内核 Object IDs | Kernel Object IDs

Every object in the kernel has a “kernel object id” or “koid” for short. It is a 64 bit unsigned integer that can be used to identify the object and is unique for the lifetime of the running system. This means in particular that koids are never reused.

There are two special koid values:

  • ZX_KOID_INVALID Has the value zero and is used as a “null” sentinel.
  • ZX_KOID_KERNEL There is only one kernel, and it has its own koid.

Kernel generated koids only use 63 bits (which is plenty). This leaves space for artificially allocated koids by having the most significant bit set. The sequence in which kernel generated koids are allocated is unspecified and subject to change.

Artificial koids exist to support things like identifying artificial objects, like virtual threads in tracing, for consumption by tools. How artificial koids are allocated is left to each program, this document does not impose any rules or conventions.

每个kernal 中的 Object 都有一个 “kernel object id”,缩写为 “koid”。这是一个 uint64 类型,在系统运行生命周期中用来标识每个 Object 并确保唯一性。这表明 koid 不会被复用。

【注:不会被复用:若某 Object id 为 1,随后被销毁,在系统运行生命周期结束前,以后创建的 Object 的 id 都不可能再使用 1】

两个特殊的 koid 值:

  • ZX_KOID_INVALID:值为0,且定义为“null”
  • ZX_KOID_KERNEL:仅有一个 kernel,且拥有自己的 koid 值 Kernel 生成的 koid 仅使用63位(数量已经很多了)。通过设置最高有效位,这样就能为人工分配的 koid 预留空间。Kernel 生成 koid 的顺序是未指定的,且可能随时进行改变。 人工的 koid 的存在是为了标识人工创建的 object,比如 trace 中使用的 virtual thread,以供工具使用。人工 koid 如何分配取决于每个程序,本文档并不强加任何规则或者协定。

运行时:作业,进程与线程 | Running Code: Jobs, Processes, and Threads.

Threads represent threads of execution (CPU registers, stack, etc) within an address space that is owned by the Process in which they exist. Processes are owned by Jobs, which define various resource limitations. Jobs are owned by parent Jobs, all the way up to the Root Job, which was created by the kernel at boot and passed to userboot, the first userspace Process to begin execution.

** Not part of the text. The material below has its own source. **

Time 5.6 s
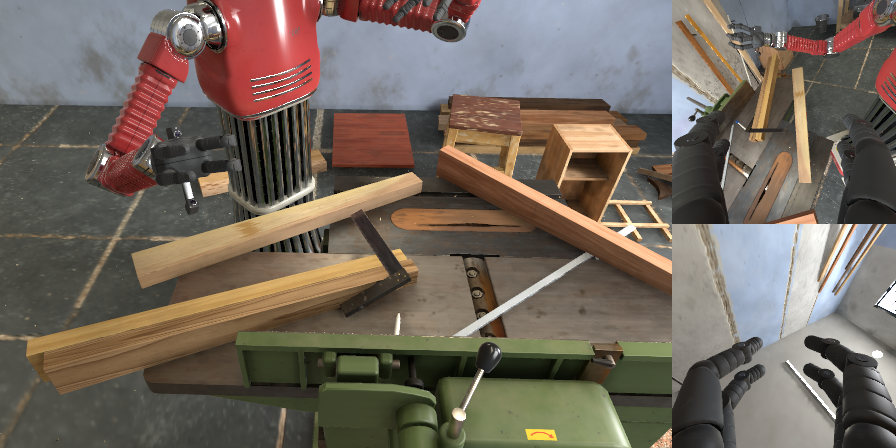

Without a Job Handle, it is not possible for a Thread within a Process to create another Process or another Job.

Program loading is provided by userspace facilities and protocols above the kernel layer.

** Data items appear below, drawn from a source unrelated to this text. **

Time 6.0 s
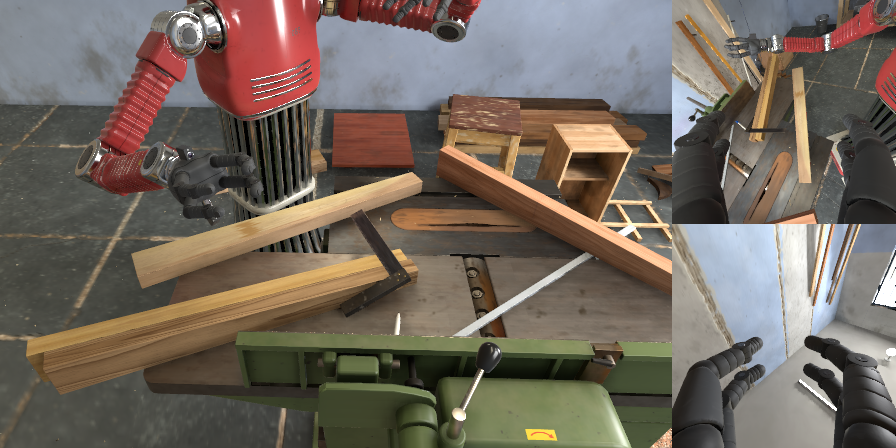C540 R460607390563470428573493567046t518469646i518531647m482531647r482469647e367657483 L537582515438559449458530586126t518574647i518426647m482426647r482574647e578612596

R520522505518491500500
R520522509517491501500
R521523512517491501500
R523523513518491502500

See: zx_process_create(), zx_process_start(), zx_thread_create(), and zx_thread_start().

Thread 代表 Thread 在所属的 Process 的地址空间内的执行(CPU 寄存器、栈空间等)。 Job 包含 Process,且定义了各种的资源范围。

Job 被上一级 Job 包含,以此类推直到 Root Job。Root Job 由 kernel 在 boot 的时候创建并传递给 userboot,也就是开始执行的第一个 userspace Process。

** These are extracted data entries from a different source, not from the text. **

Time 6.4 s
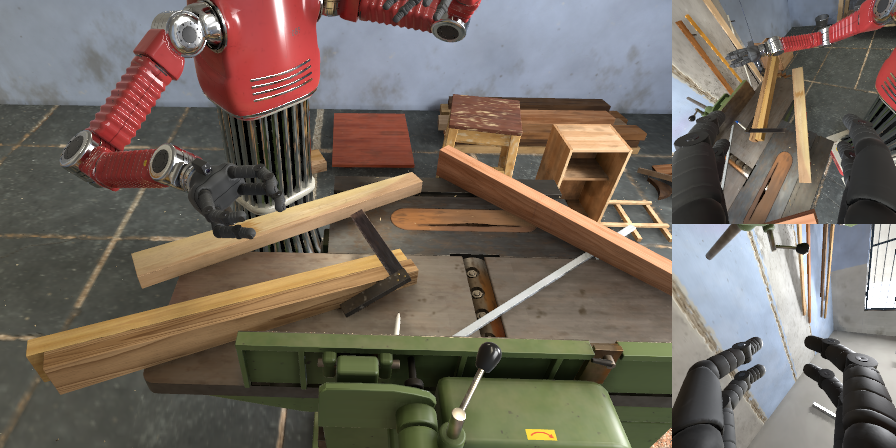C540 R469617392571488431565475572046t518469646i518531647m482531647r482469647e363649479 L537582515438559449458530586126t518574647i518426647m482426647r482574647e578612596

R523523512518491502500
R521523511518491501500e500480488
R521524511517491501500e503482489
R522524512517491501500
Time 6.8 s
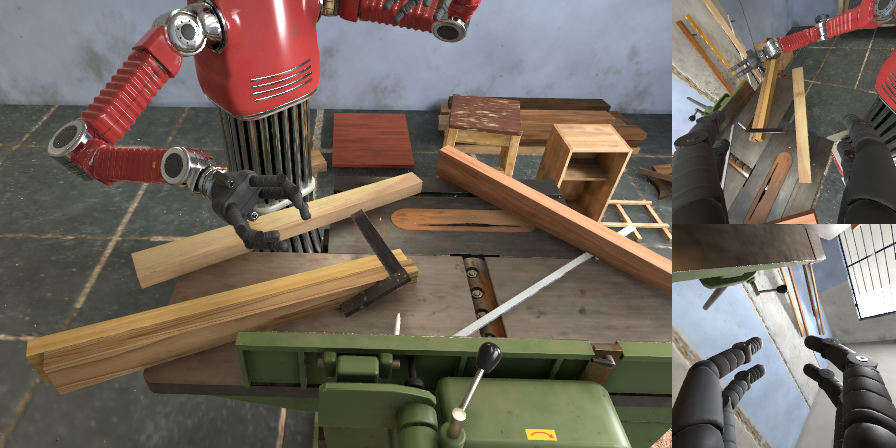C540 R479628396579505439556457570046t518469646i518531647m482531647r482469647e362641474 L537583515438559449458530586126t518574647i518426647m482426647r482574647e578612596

【注:参考代码 zircon/kernel/lib/userabi/userboot.cc 】

若没有 Job Handle,Process 中的 Thread 无法创建其他的 Process 或 Job。 Program loading 是由 kernel 层以上的 userspace 设施和协议提供。

参考:zx_process_create( ), zx_process_start( ), zx_thread_create( ) 和 zx_thread_start( )。

消息传递:Socket 与 Channel | Message Passing: Sockets and Channels

Both Sockets and Channels are IPC Objects that are bi-directional and two-ended. Creating a Socket or a Channel will return two Handles, one referring to each endpoint of the Object.

Sockets are stream-oriented and data may be written into or read out of them in units of one or more bytes. Short writes (if the Socket's buffers are full) and short reads (if more data is requested than in the buffers) are possible. Channels are datagram-oriented and have a maximum message size given by ZX_CHANNEL_MAX_MSG_BYTES, and may also have up to ZX_CHANNEL_MAX_MSG_HANDLES Handles attached to a message. They do not support short reads or writes -- either a message fits or it does not.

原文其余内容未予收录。